The park's base is formed by Finland's southernmost, 12-peak tunturi line. The tunturit are remnants of 2-billion-year-old Alp-like mountains. Pine tree forests that are 200 years old or older grow on the hills. The highest tunturit are Noitatunturi, 540 m, and Ukko-Luosto, 514 m.

In 2015, the visitor count was 115,100 people, which was a decrease from the 2009 count of 128,000. Since then Pyhä-Luosto has grown in popularity and ranked as Finland's fifth most visited national park in 2023, with nearly 199,000 visits reported in 2024.

== Nature ==
Pyhä-Luosto National Park's landscape consists of the southernmost large fell chain in Finland. The park comprises a stretch of twelve prominent fell summits, part of a 35-kilometer-long quartzite ridge system that represents remnants of one of the oldest mountain ranges on Earth, dating back nearly two billion years. A notable natural formation in the park is Isokuru Gorge, Finland's deepest gorge, which plunges over 200 m and exposes visible wave patterns in quartzite rocks, highlighting the effects of glacial processes during the Ice Ages.

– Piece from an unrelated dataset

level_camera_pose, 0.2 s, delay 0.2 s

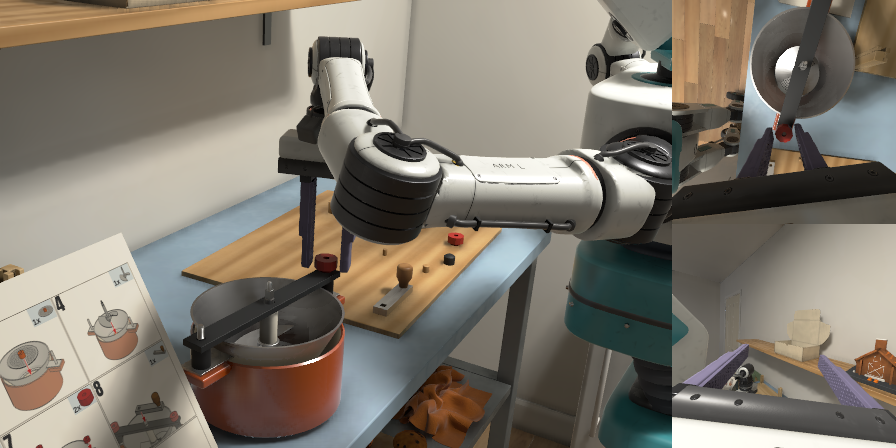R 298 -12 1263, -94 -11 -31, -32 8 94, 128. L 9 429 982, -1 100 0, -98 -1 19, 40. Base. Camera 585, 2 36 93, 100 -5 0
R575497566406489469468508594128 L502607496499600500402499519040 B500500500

The park hosts a rich boreal ecosystem. The lower slopes and valleys are blanketed by old-growth pine and spruce forests, with some trees exceeding 400 years in age, among the oldest in Finland. These natural state forests host rare and endangered species of polypore fungi that rely on dead wood for their survival, as well as traditional boreal flora such as lingonberry, cloudberry, and crowberry. The forests also provide a critical habitat for woodpeckers, Siberian jays (the park's emblematic bird) and numerous other species.